June 9, 2023 | Rome, Italy

Pond

By |2018-03-21T20:11:15+01:00September 29th, 2017|Noteworthy Titles|

By Claire Louise Bennett

Fitzcarraldo Editions, 2016. 148 pages.

A

crank. Not a hag. Not at all, but a crank for sure, an obsessively observant woman who has walked away from urban life (she previously lived in London, in Berlin) to nestle in a thatched-roof cottage somewhere in the far western parts of Atlantic-snarled Ireland. It’s a properly ragged place hospitable to a drifter’s keen pride. She’s made the move not so much to get away from it all (and the many-shaped fears of the all) but to find a convincing base-camp from which to comb through the molecular acres of her particular self-involvement, nutty advice included (“…Be very careful with flaked almonds; they are not at all suitable for morose or fainthearted types and shouldn’t be flung about like confetti because almonds are not in the least like confetti.”)

Give such an eclectic, eccentric, bike-riding prober world enough and time, and solitude — she has all three— and the result is a cynical sprawl of rural ruminations spilled while absorbing the squirming minutia of local life: miscellaneous bugs, ungainly vegetables, rat catchers, “veteran” rain storms, packed outhouses, oddball male visitors, and vaguely insufferable neighbors (responsible in part for the sign in front of her local pond that reads “pond” — “If it were left up to me … I’d write something else, such as Pig Swill, or I wouldn’t bother at all.”)

Here is a woman — 40? 50? In between? Does it matter? — so attentive to her mind’s hive that whatever she has to say about quirky vegetables and nattering humans had damn well better be nimble enough to withstand the test of 150 self-involved pages. They are. So is Irish writer Claire Louise Bennett’s chocolate prose in which nothing is left inanimate (on loose stones: “… these strange teeth, these melancholy prisoners, these motley iconoclasts, these encompassed crones, there in the bedrock of all that is hefty and firm.”)

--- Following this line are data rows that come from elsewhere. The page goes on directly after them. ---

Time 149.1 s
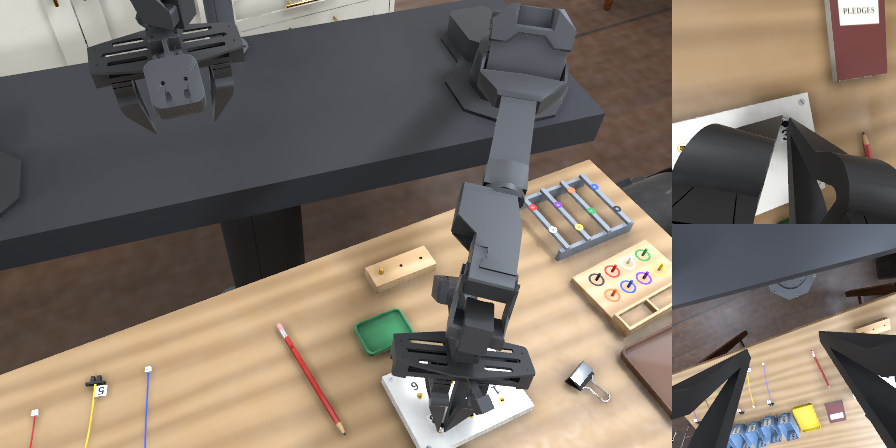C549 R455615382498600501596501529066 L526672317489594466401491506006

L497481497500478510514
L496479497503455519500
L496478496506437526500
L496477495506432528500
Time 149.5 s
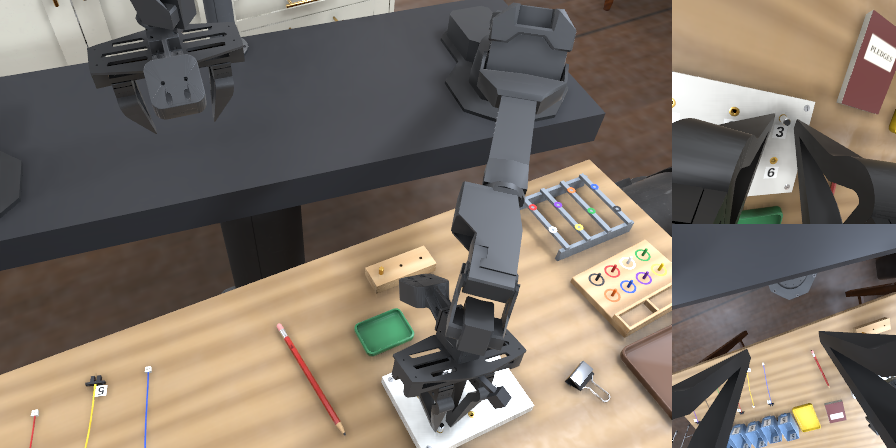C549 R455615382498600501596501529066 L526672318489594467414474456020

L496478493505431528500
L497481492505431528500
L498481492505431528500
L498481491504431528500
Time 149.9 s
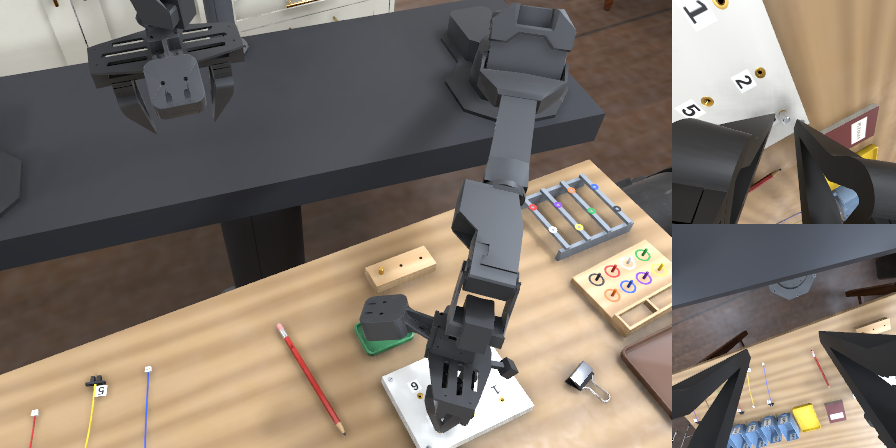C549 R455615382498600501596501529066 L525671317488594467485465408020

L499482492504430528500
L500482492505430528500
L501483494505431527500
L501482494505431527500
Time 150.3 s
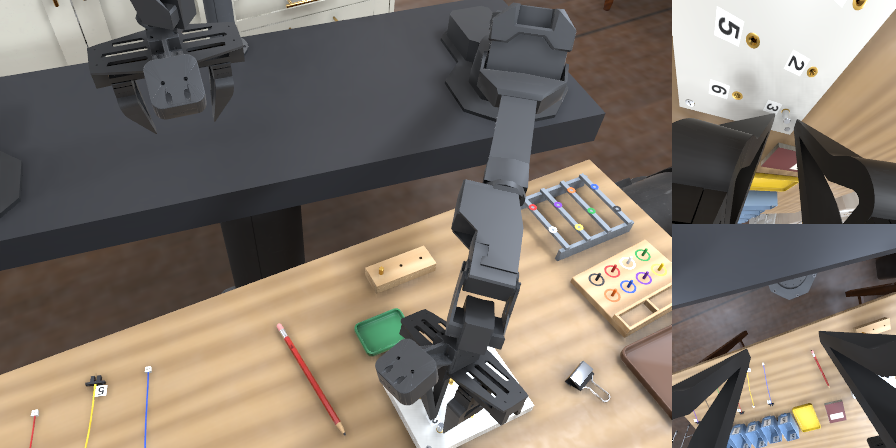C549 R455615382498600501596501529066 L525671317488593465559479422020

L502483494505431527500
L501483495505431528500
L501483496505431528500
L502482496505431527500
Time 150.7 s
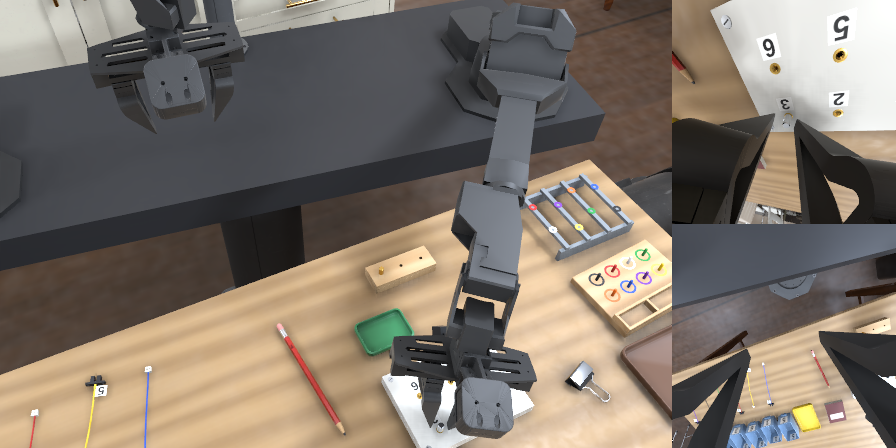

Bennett’s narrator is so attentive to the motivations and foibles of people, things and creatures (interlopers both real and imagined) that her vision of self and place acquires an improbably dramatic dimension. “Pond” is not Walden Pond. These linked vignettes instead offer idiosyncratic aloneness as a script for the life less lived: fragile, existential, and cloaked in the intimate mysteries solitude exists to protect. At one point, the narrator notes that English is not her first language. Nor is it in fact the first language of her meditation. “… I don’t think my first language can be written down at all. I’m not sure it can be made external you see. I think it has to stay where it is; simmering in the elastic gloom betwixt my flickering organs.” Better that way.